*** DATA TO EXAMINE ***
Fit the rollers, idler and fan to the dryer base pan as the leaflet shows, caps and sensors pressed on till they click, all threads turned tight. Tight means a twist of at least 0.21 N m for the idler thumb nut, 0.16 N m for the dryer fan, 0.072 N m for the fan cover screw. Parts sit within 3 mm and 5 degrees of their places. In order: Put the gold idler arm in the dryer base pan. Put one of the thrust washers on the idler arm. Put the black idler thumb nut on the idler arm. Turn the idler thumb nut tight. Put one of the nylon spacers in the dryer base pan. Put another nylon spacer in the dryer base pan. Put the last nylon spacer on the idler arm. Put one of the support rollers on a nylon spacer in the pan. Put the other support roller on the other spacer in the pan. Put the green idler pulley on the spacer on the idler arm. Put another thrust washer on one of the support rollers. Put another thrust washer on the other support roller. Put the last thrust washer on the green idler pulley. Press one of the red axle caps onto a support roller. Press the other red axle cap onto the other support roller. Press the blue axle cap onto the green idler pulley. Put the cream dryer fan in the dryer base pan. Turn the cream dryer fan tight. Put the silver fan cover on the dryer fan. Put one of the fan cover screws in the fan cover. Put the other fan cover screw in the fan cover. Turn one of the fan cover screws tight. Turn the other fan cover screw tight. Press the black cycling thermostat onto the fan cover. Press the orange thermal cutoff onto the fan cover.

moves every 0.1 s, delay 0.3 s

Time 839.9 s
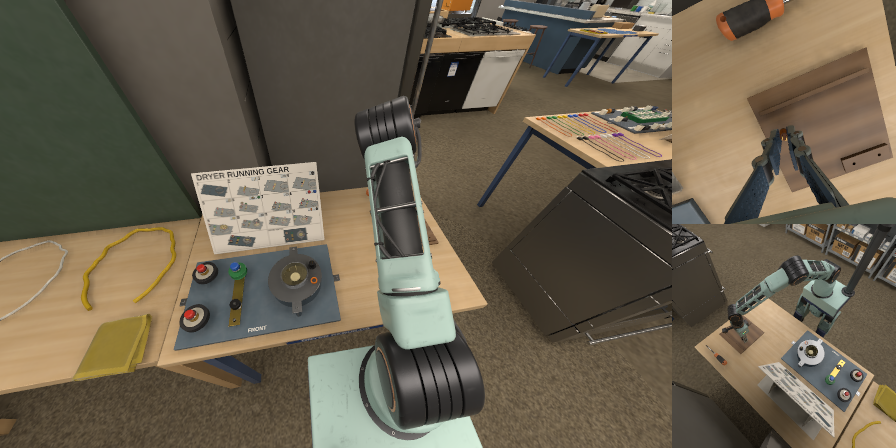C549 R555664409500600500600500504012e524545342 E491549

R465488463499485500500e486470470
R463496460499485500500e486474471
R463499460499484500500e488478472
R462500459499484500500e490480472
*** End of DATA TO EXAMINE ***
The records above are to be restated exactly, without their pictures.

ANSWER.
Fit the rollers, idler and fan to the dryer base pan as the leaflet shows, caps and sensors pressed on till they click, all threads turned tight. Tight means a twist of at least 0.21 N m for the idler thumb nut, 0.16 N m for the dryer fan, 0.072 N m for the fan cover screw. Parts sit within 3 mm and 5 degrees of their places. In order: Put the gold idler arm in the dryer base pan. Put one of the thrust washers on the idler arm. Put the black idler thumb nut on the idler arm. Turn the idler thumb nut tight. Put one of the nylon spacers in the dryer base pan. Put another nylon spacer in the dryer base pan. Put the last nylon spacer on the idler arm. Put one of the support rollers on a nylon spacer in the pan. Put the other support roller on the other spacer in the pan. Put the green idler pulley on the spacer on the idler arm. Put another thrust washer on one of the support rollers. Put another thrust washer on the other support roller. Put the last thrust washer on the green idler pulley. Press one of the red axle caps onto a support roller. Press the other red axle cap onto the other support roller. Press the blue axle cap onto the green idler pulley. Put the cream dryer fan in the dryer base pan. Turn the cream dryer fan tight. Put the silver fan cover on the dryer fan. Put one of the fan cover screws in the fan cover. Put the other fan cover screw in the fan cover. Turn one of the fan cover screws tight. Turn the other fan cover screw tight. Press the black cycling thermostat onto the fan cover. Press the orange thermal cutoff onto the fan cover.

moves every 0.1 s, delay 0.3 s

Time 839.9 s
C549 R555664409500600500600500504012e524545342 E491549

R465488463499485500500e486470470
R463496460499485500500e486474471
R463499460499484500500e488478472
R462500459499484500500e490480472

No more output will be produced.